Pero, ¿se podría llamar paranoico si sus instintos estaban justificados y agudamente afinados?

En este aspecto, Kieran no era diferente a una bestia en la naturaleza, usando su instinto para guiar sus acciones.

Transcurrieron aproximadamente dos minutos después de la caída del más poderoso Gladiador Caído antes de que Kieran recibiera notificación del comienzo de la próxima ronda.

Pero a diferencia de las dos rondas anteriores, este mensaje esta vez fue sombrío.

〈Sistema: La tercera ronda de la «Prueba del Gladiador Inmemorial» ha comenzado.

Salvajes, despiadados y conducidos por la promesa de una victoria gratificante, el ejército de guerreros implacables agitará la pesadilla sangrienta.〉
—¿Ejército?

—Kieran frunció el ceño, sus labios hundiéndose en un ceño oscuro.

No se necesitaba ser un genio para entender el mensaje oculto, si es que lo estaba, en la alerta ante él.

Esta ronda involucraría literalmente a un ejército.

Pero aún más alarmante, dentro de ese ejército había algo que el sistema consideraba una amenaza.

De lo contrario, no se habría molestado en revelar este mensaje profético a Kieran.

Uno que impartía información vaga y algo críptica.

Innumerables veces el número anterior de disturbios aparecieron a lo largo de la Fantasmagoría de Guerra, derribando varios montículos profundamente dañados que sobresalían de la cadena rocosa.

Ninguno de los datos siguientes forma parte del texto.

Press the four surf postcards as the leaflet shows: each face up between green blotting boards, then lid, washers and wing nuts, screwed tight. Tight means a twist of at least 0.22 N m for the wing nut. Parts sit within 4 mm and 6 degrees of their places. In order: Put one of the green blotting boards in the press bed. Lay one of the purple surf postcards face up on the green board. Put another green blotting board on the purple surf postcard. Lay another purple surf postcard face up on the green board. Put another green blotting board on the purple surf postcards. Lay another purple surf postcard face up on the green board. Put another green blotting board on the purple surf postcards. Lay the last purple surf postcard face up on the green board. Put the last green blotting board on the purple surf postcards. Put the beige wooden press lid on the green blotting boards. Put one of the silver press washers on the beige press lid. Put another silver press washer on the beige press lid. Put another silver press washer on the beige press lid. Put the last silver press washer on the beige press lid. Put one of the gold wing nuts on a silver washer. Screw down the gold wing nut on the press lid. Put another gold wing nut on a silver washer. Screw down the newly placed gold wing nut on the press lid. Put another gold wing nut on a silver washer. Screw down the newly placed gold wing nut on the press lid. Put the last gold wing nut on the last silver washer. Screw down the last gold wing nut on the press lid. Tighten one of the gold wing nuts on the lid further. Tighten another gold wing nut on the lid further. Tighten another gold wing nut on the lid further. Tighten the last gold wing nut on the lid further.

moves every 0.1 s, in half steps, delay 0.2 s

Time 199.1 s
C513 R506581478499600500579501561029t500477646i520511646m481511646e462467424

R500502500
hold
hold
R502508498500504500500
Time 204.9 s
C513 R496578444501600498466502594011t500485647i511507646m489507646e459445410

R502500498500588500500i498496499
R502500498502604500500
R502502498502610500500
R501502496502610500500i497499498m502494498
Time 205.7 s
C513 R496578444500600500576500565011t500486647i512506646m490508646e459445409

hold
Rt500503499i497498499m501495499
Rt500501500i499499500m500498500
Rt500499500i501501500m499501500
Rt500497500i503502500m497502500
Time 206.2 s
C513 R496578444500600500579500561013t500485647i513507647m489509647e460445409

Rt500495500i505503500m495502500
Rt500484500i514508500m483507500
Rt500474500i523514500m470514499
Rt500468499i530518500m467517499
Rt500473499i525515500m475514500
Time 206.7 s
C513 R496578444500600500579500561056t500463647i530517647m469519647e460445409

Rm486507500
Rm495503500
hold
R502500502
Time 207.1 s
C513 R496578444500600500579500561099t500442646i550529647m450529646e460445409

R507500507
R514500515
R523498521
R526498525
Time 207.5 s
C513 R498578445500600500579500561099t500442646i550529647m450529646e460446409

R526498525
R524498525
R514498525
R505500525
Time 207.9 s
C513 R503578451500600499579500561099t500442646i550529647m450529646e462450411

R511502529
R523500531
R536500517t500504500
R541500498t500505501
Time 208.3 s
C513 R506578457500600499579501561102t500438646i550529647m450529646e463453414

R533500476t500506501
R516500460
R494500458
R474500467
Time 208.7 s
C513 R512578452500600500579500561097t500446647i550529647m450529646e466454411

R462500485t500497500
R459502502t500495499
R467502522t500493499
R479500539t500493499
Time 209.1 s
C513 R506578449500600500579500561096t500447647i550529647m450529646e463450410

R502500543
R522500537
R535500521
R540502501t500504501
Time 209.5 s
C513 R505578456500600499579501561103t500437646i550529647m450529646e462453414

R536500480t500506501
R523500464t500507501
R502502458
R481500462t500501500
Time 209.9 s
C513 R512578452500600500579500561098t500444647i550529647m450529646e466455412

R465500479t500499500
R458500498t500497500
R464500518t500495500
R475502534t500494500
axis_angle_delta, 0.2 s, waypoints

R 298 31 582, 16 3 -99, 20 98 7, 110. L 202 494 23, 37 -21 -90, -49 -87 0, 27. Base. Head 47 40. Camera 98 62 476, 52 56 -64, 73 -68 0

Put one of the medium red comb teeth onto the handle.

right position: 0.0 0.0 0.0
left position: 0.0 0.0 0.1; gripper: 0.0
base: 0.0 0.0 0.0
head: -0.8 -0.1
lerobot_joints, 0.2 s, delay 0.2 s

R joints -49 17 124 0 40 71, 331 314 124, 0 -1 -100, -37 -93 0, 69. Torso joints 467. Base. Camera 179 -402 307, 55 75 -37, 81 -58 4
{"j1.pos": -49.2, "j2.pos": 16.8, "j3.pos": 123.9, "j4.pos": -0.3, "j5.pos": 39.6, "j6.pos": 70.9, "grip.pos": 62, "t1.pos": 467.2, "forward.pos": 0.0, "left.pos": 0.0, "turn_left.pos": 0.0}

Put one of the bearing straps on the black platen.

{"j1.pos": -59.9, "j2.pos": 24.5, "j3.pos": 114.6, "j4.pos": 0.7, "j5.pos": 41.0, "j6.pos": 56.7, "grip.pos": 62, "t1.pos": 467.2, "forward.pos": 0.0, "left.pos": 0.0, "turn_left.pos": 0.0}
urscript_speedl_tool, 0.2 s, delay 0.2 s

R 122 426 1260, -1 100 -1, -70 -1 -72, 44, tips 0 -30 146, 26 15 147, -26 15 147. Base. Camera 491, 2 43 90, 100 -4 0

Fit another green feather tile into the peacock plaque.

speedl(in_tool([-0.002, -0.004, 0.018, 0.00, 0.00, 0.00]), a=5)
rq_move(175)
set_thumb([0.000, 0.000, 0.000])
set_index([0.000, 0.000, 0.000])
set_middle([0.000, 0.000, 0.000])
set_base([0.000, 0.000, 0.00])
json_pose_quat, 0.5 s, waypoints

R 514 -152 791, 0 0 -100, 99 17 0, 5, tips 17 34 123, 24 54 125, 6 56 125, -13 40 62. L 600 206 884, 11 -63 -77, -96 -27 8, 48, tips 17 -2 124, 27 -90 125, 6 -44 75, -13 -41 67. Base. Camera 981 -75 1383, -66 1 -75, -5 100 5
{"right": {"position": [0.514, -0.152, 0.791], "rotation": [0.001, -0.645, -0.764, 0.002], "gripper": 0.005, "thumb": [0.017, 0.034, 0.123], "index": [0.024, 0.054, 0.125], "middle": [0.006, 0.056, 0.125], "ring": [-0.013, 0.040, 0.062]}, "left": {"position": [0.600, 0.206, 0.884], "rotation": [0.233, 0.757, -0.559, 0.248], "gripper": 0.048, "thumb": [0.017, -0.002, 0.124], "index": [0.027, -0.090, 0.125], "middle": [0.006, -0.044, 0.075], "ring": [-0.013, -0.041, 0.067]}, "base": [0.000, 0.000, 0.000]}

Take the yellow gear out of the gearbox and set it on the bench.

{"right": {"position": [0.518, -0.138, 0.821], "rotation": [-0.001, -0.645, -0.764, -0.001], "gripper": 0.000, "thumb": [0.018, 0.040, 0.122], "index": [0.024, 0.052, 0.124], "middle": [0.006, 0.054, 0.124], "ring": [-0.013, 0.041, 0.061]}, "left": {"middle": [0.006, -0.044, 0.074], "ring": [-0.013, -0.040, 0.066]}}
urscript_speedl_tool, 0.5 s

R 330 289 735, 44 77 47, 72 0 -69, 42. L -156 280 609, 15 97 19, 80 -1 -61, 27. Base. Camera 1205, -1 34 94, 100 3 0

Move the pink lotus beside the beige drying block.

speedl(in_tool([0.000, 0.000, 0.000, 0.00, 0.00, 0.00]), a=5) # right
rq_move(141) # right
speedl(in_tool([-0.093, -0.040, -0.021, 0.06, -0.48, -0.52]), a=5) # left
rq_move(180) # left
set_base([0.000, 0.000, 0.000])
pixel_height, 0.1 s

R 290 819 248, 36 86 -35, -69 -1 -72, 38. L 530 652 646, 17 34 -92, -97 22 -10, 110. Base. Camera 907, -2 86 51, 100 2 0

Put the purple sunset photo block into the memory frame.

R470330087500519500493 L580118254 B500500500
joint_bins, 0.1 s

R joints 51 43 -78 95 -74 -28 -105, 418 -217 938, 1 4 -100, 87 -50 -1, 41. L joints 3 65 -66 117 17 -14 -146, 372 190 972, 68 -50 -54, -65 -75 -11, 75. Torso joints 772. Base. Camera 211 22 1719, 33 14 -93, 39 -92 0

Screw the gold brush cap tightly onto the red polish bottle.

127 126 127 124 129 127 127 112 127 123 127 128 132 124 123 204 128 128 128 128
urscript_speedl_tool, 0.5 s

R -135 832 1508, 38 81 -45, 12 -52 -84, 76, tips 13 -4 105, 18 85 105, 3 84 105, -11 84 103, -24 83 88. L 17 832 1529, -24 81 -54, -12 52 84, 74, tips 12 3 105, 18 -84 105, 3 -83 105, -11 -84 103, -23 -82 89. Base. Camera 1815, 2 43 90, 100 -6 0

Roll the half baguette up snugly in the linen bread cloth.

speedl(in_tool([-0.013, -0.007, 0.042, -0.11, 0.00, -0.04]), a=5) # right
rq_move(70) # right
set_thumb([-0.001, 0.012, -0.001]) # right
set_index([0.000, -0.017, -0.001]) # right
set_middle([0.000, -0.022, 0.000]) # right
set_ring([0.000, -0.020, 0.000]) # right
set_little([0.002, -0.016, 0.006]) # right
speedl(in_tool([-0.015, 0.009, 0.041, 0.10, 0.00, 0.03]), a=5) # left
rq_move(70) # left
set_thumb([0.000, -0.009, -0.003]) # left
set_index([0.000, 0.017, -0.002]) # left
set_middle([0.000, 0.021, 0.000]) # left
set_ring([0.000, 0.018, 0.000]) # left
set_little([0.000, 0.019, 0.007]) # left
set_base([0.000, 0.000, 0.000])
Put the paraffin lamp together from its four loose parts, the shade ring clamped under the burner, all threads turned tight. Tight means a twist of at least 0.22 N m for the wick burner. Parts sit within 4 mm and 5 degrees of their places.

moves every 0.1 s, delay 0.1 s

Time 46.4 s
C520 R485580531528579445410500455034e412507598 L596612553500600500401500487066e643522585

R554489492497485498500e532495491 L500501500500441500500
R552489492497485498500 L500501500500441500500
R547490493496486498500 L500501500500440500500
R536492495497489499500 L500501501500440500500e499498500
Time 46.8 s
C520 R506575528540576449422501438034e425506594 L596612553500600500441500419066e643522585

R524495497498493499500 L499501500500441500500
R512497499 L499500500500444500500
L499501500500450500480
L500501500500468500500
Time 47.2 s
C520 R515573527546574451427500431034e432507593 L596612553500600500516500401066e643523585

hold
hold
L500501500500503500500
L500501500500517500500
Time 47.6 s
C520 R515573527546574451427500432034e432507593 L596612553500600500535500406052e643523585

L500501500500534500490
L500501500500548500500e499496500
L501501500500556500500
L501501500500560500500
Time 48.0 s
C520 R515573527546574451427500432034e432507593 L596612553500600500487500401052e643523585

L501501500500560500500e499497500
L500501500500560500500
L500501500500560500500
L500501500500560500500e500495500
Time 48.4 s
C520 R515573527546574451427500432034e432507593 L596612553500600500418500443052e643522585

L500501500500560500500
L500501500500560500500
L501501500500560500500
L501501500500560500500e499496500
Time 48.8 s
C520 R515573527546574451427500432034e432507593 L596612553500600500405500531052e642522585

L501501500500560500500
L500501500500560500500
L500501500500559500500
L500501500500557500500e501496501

A diferencia de antes, los Gladiadores Caídos ahora empuñaban armas desde el principio.

Nacieron listos para la batalla.

Afortunadamente, Kieran no había sido lo suficientemente insensato como para descartar su Manía de Sangre o la Incrustación de Sangre Vampírica.

Sin embargo, este pensamiento no le importaba tanto a Kieran como creía.

Estaba demasiado enfocado en otro desarrollo desafortunado que probablemente llevaría a su gran infortunio.

El número de poderosos Gladiadores Caídos presentes había aumentado a diez, cada uno con el mismo distintivo y vibrante azul marino de rencor ardiente en sus ojos.

Los Gladiadores Caídos menores también habían aumentado a aproximadamente 90 en número.

Kieran estaba demasiado ocupado para confirmarlo con un recuento paciente.

A lo lejos, la mirada de Kieran se posó en un Gladiador Caído delgado y singular que llevaba un tipo diferente de armadura.

Completo con una coraza desgarrada que revelaba venas de sangre brillante fluyendo a través de ella, la parte superior estaba conectada a espaldares grabados para resaltar una fisionomía superior estelar.

Kieran bajó la mirada.

Grebas y escarpes delineaban un cuerpo inferior poderoso tan delgado que estaba claramente puesto para mantener un impresionante grado de maniobrabilidad.

Drapeada sobre sus hombros había una capa carmesí con el arcaico emblema del Consejo de la Deidad de la Guerra bordado en el centro.

Atisbar este detalle solo fue posible debido a que la capa se retorcía y soplaba hacia un lado.

Su aparición había desencadenado claramente algo en el área para producir vientos en un ambiente previamente tranquilo.

—Tú…

debes caer.

Una voz inhumana y escalofriante, extrañamente reminiscente del llanto agudo del metal delgado y afilado al rozarse, sonaba desde la esbelta manifestación de la brutalidad.

—Suficiente sensatez para hablar.

Si podía hablar, también podía manejar la agencia de su poder mucho mejor que sus contrapartes inferiores.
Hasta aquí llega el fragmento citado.